In the rest of this Section, we will describe the features of the archaeological data space, focusing first on datasets and then on collections, and using the general term of “Data Resource” (DR) to refer to an element in this space, whether an individual dataset or a collection.

2.1 Archaeological data resources

The archaeological DRs are organized and managed in various ways: some are traditional (relational) database management systems [10], others are geographic information systems [11], repositories, Linked Data datasets, and so on. The main subjects are the excavated units and the artefacts found there. Artefacts discovered in an excavated unit are mainly described in terms of their features (for example, ceramic type, dimension of artefacts, provenance, appearance, stratigraphic position, etc.). Also, the details of the data collection are described. Further, of paramount importance, it is the description of how artefacts are related to each other as well as in relation to artefacts found in other excavation units. In summary, the following types of DRs populate the archaeological data space:

  • DRs that describe excavated units;

  • DRs that describe fieldwork (fieldwork archives);

  • DRs that describe artefacts discovered during an excavation activity and collection details;

  • DRs that describe burials discovered during an excavation activity;

  • scientific DRs that report the results of an in-depth analysis of the discovered archaeological material conducted by archaeologists;

  • DRs that describe archaeological museum holdings.

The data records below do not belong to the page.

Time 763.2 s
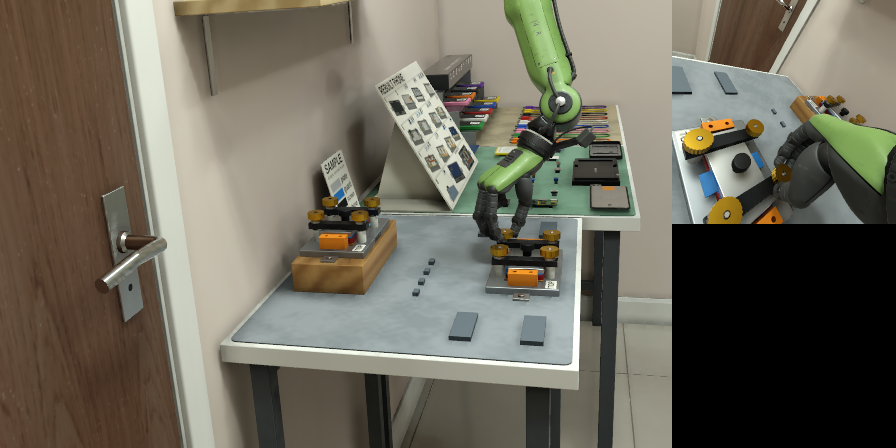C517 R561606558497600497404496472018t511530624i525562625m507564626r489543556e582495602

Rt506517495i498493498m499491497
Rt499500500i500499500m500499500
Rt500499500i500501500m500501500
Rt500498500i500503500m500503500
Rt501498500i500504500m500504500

Such a classification schema is supported by the ontology defined by the ARIADNE archaeological community [1] for its e-infrastructure.Footnote 5 Archaeological DRs are endowed with metadata. A dictionary/ontology documents the meaning of the variables that are included in the metadata scheme. A widely accepted ontology is CMRarchaeo that enables the encoding of metadata about the archaeological excavation process.Footnote 6 The goal is to provide means to document the excavation activity.

2.2 Archaeological collections

Archaeological collections are groupings of archaeological resources related to some archaeological activity (such as excavations) or to some research activity in the context of which the members of the collection have been created [12]. These collections often include textual documents or images providing visual descriptions of excavated units, artefacts discovered, and other findings. In addition, a considerable number of published papers and reports are available that contain the results of an analysis activity of the found artefacts.

The ARIADNE project, during its first phase of activity, has aggregated descriptions of over 1,5 million datasets, over 50 thousand textual documents, and over 40 thousand collections. This number is going to be increased by the just started follow-up project.

2.3 DR identity

Each DR has distinguished characteristics that contribute in defining its identity. By DR identity it is intended a number of characteristics that make a DR definable and recognizable allowing, thus, to distinguish it from other DRs but also to establish relationships between different DRs. Identity must be an intrinsic characteristic of the DR [13]. Several characteristics concur to establish the identity of a DR; for the purpose of identifying relationships between DRs, we consider the following four characteristics of DRs:

Class. The archaeological community has identified five DR classes:

  1. 1.

    DRs that describe excavated units;

  2. 2.

    DRs that described artefacts discovered during an excavation activity;

  3. 3.

    DRs that describe burials discovered during an excavation activity;

  4. 4.

    DRs that report the results of an in-depth analysis of the discovered archaeological material conducted by archaeologists;

  5. 5.

    DRs that describe archaeological museum holdings. In essence, a DR class indicates that the data contained in a DR concerns the same subject or has a common theme, that is, there is a semantic relatedness between them.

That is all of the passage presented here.